Current top-level areas may include:
meta/— policies, metadata definitions, and source governance;data/— curated source records, manifests, and future dataset organization;pipeline/— future ingestion, extraction, validation, and indexing tools;runtime/— future offline search and AI-assisted runtime components;deploy/— future packaging and deployment support;packages/— future shared packages or reusable components;docs/— architecture, roadmap, usage, and design documentation;governance/— decision records and project governance notes;tests/— future validation and test coverage.
Current status
Arkive is in its earliest foundation stage.
The current work focuses on defining the project identity, contribution workflow, architectural direction, source acceptance policy, license policy, and AI answer policy.
No production archive, ingestion pipeline, search runtime, or AI assistant should be assumed to exist yet.
Implementation direction
Arkive is expected to start as a Python-first project for ingestion, processing, validation, indexing, and runtime prototyping because of Python’s strong document-processing, data, machine-learning, and retrieval-augmented generation ecosystem.

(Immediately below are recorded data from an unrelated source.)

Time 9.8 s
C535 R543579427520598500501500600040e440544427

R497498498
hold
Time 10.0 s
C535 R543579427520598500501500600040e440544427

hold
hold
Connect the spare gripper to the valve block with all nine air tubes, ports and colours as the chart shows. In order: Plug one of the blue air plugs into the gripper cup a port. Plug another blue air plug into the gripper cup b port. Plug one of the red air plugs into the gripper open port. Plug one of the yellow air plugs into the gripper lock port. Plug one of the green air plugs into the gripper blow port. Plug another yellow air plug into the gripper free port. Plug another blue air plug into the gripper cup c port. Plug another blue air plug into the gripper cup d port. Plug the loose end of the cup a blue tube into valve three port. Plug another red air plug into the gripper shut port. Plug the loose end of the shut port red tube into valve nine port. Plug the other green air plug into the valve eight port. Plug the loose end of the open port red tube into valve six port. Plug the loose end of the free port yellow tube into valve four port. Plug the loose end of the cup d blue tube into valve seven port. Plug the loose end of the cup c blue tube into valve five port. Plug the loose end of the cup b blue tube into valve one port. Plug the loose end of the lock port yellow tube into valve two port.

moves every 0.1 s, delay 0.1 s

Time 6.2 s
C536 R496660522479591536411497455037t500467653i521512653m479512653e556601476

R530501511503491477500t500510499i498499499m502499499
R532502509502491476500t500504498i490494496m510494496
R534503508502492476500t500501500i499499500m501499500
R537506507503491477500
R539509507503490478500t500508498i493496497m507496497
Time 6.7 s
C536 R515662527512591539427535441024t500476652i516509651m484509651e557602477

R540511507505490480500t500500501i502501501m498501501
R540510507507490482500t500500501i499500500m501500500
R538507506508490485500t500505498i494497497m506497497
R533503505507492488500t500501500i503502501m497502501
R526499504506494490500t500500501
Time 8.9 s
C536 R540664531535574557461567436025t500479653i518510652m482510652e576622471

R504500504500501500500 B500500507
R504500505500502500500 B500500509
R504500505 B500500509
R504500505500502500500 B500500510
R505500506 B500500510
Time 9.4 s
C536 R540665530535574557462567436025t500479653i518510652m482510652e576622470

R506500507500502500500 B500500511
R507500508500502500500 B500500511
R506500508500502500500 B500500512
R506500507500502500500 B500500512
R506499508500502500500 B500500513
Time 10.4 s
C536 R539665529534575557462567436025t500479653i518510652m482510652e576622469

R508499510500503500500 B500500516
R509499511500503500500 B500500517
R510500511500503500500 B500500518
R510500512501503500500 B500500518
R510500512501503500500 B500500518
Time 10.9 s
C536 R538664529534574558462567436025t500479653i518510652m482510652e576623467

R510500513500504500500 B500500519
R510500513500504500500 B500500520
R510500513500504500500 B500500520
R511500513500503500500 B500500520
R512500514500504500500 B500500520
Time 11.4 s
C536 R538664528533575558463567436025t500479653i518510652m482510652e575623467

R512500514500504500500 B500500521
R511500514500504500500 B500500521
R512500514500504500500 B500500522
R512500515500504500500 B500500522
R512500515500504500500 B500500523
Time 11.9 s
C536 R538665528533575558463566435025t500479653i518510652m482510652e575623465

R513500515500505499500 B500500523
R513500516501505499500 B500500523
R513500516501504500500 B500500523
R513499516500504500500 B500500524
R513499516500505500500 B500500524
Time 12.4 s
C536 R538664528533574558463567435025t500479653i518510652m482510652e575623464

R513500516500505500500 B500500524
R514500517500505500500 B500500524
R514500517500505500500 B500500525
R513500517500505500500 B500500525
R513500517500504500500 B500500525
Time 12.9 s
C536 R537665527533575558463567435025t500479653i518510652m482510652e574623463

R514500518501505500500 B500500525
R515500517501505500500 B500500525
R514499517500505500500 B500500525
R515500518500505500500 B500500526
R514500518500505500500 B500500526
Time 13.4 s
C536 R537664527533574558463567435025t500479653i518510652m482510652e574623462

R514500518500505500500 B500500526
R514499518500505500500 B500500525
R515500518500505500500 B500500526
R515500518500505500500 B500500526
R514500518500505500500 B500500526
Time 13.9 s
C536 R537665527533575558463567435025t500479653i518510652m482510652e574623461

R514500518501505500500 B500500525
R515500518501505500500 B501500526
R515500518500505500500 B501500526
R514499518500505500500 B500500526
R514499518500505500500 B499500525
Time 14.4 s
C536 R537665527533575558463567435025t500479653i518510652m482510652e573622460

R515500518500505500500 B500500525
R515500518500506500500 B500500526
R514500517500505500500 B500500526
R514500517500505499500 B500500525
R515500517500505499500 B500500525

The project should avoid unnecessary language lock-in. Stable data contracts, documented boundaries, and transparent source handling are more important than tying every future component to one programming language.
Performance-sensitive or deployment-focused components may later be implemented in Rust or another compiled language if a real need appears.
License
The project license and content licensing model will be defined as the project foundation matures.
Code, metadata, documentation, and source documents may require different license handling. Source document licenses must be tracked separately from the Arkive project code license.